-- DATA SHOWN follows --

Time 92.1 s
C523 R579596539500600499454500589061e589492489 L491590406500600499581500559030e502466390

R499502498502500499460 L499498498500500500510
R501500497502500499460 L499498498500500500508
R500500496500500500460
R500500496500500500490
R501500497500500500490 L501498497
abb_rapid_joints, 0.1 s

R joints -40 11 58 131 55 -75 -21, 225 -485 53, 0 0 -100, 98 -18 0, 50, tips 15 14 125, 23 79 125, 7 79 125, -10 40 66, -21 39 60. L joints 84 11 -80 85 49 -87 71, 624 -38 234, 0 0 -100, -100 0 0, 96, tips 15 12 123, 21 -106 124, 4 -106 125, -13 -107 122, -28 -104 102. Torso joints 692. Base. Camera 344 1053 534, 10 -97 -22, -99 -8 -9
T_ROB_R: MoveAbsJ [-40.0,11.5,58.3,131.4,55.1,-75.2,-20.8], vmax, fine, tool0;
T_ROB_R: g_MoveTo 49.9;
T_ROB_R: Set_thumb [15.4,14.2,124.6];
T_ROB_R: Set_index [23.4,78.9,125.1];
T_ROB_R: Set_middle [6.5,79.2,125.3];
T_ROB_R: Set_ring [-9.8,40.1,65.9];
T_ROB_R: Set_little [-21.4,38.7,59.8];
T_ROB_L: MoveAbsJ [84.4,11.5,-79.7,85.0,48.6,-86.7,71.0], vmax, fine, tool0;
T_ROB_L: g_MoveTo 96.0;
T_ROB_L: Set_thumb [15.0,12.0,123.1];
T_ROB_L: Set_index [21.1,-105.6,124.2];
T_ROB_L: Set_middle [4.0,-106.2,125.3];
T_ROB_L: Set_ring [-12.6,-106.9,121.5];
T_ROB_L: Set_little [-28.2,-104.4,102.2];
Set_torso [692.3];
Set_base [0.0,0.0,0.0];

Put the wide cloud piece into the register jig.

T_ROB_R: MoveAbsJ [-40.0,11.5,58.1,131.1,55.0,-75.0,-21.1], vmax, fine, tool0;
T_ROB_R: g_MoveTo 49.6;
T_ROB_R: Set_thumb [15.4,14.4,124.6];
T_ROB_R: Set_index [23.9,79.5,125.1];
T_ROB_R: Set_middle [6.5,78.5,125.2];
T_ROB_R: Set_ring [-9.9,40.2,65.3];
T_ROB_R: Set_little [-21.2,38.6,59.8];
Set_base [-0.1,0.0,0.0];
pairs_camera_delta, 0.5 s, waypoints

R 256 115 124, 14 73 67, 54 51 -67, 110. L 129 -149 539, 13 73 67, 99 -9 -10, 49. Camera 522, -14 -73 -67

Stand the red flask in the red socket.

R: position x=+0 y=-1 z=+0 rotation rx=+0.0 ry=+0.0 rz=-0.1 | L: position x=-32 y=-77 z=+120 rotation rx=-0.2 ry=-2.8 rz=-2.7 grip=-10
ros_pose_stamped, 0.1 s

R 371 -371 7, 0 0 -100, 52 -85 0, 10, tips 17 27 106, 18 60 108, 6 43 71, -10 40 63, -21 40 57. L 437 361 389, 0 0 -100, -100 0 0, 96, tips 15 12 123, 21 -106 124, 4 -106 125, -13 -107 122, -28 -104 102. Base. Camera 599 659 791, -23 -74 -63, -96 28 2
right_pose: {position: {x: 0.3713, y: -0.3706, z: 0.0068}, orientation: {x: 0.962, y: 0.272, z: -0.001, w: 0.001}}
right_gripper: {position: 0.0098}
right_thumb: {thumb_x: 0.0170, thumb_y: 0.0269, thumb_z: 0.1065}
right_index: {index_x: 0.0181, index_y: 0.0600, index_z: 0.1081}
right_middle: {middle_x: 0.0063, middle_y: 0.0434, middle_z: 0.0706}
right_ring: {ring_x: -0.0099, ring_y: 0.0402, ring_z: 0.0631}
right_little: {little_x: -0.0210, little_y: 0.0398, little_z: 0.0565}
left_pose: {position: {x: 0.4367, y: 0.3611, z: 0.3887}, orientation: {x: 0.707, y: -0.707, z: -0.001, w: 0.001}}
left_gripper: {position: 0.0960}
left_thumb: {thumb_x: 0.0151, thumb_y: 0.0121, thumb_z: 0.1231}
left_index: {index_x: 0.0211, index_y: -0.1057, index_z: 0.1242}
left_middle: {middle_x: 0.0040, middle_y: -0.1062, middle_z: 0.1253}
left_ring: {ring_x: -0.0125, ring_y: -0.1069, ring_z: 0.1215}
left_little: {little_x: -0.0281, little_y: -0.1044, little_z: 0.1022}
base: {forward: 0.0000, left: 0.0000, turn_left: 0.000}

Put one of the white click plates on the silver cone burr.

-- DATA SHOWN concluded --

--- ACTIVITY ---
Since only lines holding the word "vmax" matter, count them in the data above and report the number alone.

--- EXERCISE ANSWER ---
3